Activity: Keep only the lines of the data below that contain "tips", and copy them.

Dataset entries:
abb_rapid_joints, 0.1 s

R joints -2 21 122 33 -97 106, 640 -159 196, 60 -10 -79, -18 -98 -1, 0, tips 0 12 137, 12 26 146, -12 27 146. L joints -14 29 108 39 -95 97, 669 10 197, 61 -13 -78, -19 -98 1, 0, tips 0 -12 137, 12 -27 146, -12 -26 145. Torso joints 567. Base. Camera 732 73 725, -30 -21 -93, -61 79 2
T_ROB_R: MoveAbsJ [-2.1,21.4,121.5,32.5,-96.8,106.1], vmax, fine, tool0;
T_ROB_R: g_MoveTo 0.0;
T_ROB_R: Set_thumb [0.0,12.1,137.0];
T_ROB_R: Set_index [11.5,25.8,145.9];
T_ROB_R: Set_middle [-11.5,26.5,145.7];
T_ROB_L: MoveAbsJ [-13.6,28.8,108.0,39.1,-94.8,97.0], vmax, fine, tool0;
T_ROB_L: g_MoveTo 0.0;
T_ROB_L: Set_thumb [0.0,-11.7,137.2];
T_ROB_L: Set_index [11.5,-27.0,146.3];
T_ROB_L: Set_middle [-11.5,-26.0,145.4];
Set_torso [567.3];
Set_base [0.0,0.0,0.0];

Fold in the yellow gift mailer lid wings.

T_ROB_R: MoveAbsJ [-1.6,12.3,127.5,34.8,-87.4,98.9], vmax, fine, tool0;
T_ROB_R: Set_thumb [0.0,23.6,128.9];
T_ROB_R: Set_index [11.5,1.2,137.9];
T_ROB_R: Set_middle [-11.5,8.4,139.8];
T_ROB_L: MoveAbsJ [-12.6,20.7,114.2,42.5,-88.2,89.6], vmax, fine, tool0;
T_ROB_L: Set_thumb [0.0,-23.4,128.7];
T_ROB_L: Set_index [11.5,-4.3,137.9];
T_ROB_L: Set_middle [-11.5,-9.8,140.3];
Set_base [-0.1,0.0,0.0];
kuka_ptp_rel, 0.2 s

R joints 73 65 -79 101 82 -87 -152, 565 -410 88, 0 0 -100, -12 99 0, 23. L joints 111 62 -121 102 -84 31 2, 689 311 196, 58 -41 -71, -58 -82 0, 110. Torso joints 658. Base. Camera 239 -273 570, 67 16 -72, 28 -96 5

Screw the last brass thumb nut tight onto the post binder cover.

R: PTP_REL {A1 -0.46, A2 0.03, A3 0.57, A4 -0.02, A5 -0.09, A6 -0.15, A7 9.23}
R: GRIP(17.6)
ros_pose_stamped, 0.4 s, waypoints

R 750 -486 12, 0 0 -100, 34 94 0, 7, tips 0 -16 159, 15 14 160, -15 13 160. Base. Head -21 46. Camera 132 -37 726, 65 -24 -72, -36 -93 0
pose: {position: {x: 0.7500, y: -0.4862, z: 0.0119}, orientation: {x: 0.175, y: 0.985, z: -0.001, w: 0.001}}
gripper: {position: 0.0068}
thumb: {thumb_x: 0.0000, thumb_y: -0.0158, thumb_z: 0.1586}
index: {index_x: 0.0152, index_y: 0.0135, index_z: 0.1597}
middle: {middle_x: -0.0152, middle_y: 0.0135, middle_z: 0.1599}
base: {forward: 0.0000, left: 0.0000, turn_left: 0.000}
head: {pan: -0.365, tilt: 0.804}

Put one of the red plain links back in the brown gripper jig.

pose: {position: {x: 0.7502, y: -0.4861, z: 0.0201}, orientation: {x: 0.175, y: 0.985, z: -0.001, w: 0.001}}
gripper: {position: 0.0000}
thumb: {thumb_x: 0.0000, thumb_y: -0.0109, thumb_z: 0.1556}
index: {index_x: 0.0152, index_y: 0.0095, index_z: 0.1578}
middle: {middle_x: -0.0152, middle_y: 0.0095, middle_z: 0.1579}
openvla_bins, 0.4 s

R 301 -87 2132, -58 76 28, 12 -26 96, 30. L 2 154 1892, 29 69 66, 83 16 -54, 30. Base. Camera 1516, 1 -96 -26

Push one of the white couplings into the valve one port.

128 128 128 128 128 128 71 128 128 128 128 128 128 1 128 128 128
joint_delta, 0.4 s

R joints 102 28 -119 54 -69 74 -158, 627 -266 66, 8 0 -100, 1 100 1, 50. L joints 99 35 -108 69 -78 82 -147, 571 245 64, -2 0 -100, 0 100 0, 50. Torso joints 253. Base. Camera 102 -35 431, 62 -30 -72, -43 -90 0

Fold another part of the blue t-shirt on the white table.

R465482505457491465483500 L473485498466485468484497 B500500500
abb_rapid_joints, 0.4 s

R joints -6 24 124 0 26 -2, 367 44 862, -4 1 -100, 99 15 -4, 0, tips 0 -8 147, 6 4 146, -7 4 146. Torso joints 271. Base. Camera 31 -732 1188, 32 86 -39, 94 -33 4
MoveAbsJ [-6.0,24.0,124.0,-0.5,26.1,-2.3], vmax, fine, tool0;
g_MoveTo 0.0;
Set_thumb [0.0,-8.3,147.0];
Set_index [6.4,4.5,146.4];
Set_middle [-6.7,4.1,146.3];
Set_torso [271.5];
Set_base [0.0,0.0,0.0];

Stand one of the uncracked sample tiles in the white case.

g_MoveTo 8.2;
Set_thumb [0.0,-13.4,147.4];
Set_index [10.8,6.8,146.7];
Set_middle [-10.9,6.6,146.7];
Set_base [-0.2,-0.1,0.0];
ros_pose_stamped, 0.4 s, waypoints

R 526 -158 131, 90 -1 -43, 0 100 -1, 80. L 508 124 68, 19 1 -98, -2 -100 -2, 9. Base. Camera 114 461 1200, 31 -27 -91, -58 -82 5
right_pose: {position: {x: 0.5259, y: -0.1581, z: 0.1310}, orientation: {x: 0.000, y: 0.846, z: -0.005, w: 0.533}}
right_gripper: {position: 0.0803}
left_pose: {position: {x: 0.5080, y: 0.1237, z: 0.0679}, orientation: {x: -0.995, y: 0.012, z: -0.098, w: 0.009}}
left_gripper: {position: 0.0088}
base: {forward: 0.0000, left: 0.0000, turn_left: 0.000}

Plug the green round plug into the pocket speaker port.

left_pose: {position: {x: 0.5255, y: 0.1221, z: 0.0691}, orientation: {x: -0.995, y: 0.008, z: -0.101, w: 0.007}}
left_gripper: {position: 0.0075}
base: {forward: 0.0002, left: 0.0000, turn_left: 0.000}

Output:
R joints -2 21 122 33 -97 106, 640 -159 196, 60 -10 -79, -18 -98 -1, 0, tips 0 12 137, 12 26 146, -12 27 146. L joints -14 29 108 39 -95 97, 669 10 197, 61 -13 -78, -19 -98 1, 0, tips 0 -12 137, 12 -27 146, -12 -26 145. Torso joints 567. Base. Camera 732 73 725, -30 -21 -93, -61 79 2
R 750 -486 12, 0 0 -100, 34 94 0, 7, tips 0 -16 159, 15 14 160, -15 13 160. Base. Head -21 46. Camera 132 -37 726, 65 -24 -72, -36 -93 0
R joints -6 24 124 0 26 -2, 367 44 862, -4 1 -100, 99 15 -4, 0, tips 0 -8 147, 6 4 146, -7 4 146. Torso joints 271. Base. Camera 31 -732 1188, 32 86 -39, 94 -33 4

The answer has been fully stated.